La Basilique Notre Dame dAfrique d’Alger a accueilli, dans la soirée de jeudi dernier, un concert de musique classique, animé par le pianiste Simon Ghraichy, dans une atmosphère solennelle, devant un public nombreux et recueilli. Durant près de 65 mn, le génie créatif des compositeurs et la virtuosité de l’artiste, époustouflant de technique et de maîtrise de l’instrument, ont été mis en valeur dans le silence sacral des lieux et la pureté des sonorités. « Prélude et fugue en La mineur » de Jean Sébastien Bach et Franz Liszt, « Variations sur un thème de Beethoven » de Robert Schumann, « Timelapse », de Michael Nyman né en 1944, ont figuré parmi les pièces au programme du pianiste, tout de noir vêtu, avec une veste et des chaussures ornées de broderies.

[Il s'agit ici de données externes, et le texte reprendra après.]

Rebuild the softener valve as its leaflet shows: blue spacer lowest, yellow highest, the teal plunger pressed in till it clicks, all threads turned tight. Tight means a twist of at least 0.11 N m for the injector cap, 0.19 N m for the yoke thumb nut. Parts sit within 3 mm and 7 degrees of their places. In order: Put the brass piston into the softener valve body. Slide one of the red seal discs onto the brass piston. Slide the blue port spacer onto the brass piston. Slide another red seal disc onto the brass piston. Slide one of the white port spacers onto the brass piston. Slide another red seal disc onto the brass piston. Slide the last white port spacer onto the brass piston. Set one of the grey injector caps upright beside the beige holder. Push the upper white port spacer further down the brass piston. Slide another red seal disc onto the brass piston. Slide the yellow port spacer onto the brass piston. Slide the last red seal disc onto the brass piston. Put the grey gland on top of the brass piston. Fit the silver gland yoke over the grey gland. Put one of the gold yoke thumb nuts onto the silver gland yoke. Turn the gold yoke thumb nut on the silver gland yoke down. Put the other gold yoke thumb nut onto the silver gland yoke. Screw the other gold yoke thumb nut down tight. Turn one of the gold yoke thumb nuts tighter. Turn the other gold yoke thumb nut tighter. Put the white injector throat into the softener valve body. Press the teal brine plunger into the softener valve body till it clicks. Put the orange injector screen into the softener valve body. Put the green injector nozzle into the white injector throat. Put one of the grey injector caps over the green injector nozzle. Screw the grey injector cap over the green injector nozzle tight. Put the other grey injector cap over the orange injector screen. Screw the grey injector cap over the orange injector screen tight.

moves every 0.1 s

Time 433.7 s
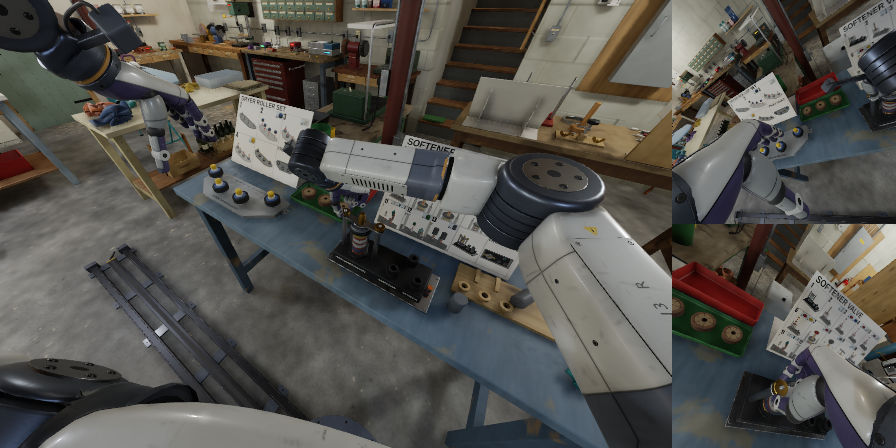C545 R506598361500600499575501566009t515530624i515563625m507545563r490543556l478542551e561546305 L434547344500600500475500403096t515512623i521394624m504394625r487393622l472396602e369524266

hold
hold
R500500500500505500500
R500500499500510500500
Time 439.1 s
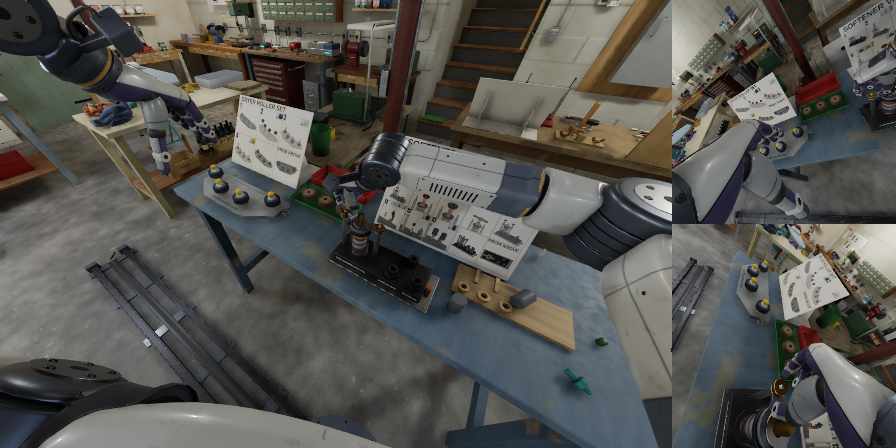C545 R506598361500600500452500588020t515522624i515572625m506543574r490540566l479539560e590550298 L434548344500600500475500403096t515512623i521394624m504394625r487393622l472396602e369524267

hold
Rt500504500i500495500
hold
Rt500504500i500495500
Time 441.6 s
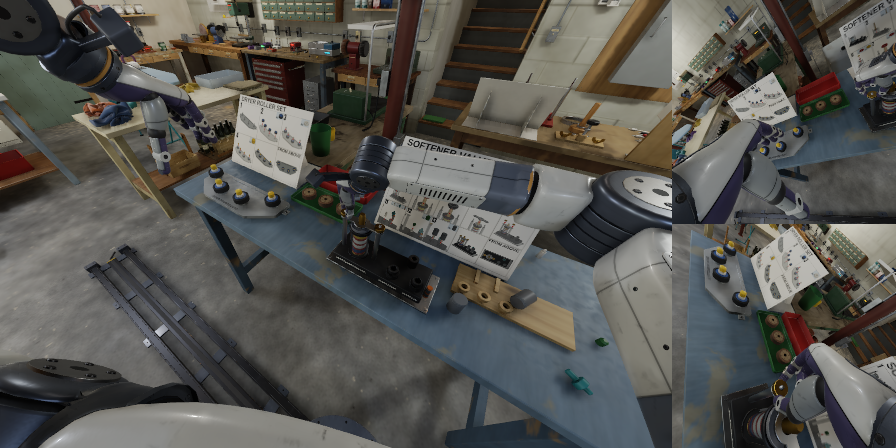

Dans des variations modales et rythmiques, le pianiste, également investi dans la recherche et les études comparatives sur des œuvres d’époques différentes, est passé de la rigueur académique des grands classiques, à la spontanéité caractérisant les musiques et chants populaires, conçus dans des cadences ternaires aux ambiances festives. L’artiste a ensuite enchaîné dans un tout autre registre musical avec, « Recuerdos de la Alhambra » de Francisco Tarrega « Asturias » d’Issac Albeniz,
« 2 danses afro-cubaines » de Ernesto Lucuona, « Alfonsina y el mar » d’Ariel Ramirez et « Danzon No 2 » d’Arturo Marquez né en 1950. « Très heureux » de se produire devant le public algérois, « chaleureux et accueillant », Simon Ghraichy prenait du plaisir à présenter chacune des musiques interprétées, expliquant qu’il a dû adapter au piano les pièces, « Asturias » et « Recuerdos de la Alhambra », initialement écrites pour guitare. Dans la solennité de l’instant, le public a savouré chaque moment du spectacle dans l’allégresse, appréciant le professionnalisme et le talent de l’artiste, en Algérie pour la première fois, et dont c’est la deuxième prestation après celle à Tlemcen (la veille) et avant celles de Constantine et Annaba. En présence de représentants des missions diplomatiques françaises et mexicaines accréditées à Alger, le pianiste Simon Ghraichy, répondant au rappel de l’assistance, est remonté sur scène pour clore son récital avec « Les sauvages » de Jean Philippe Rameau. Organisé par la Basilique« Notre Dame d’Afrique » en partenariat avec l’Institut Français d’Algérie, le récital de piano de Simon Ghraichy a été programmé, selon le recteur de la basilique Notre-Dame d’Afrique, père José Maria Cantal Rivas, dans le cadre du « programme régulier initié par l’église ».
Né en 1985, Simon Ghraichy, français d’origine libano-mexicaine, est devenu une figure incontournable de la scène classique, jouissant du respect de ses pairs pour sa virtuosité irréprochable, son charisme et sa personnalité décomplexée qui lui vaudra de conquérir très vite de nouveaux publics. Elève de Michel Béroff et Daria Horova au conservatoire national supérieur de musique à Paris, et de Tuija Hakkila au Sibelius Académy à Helsenki, Finlande, sa carrière prit un essor en 2010, pour voir ensuite, son talent d’artiste accompli sollicité dans de grands événements en France et ailleurs pour se produire sur les scènes les plus prestigieuses du monde.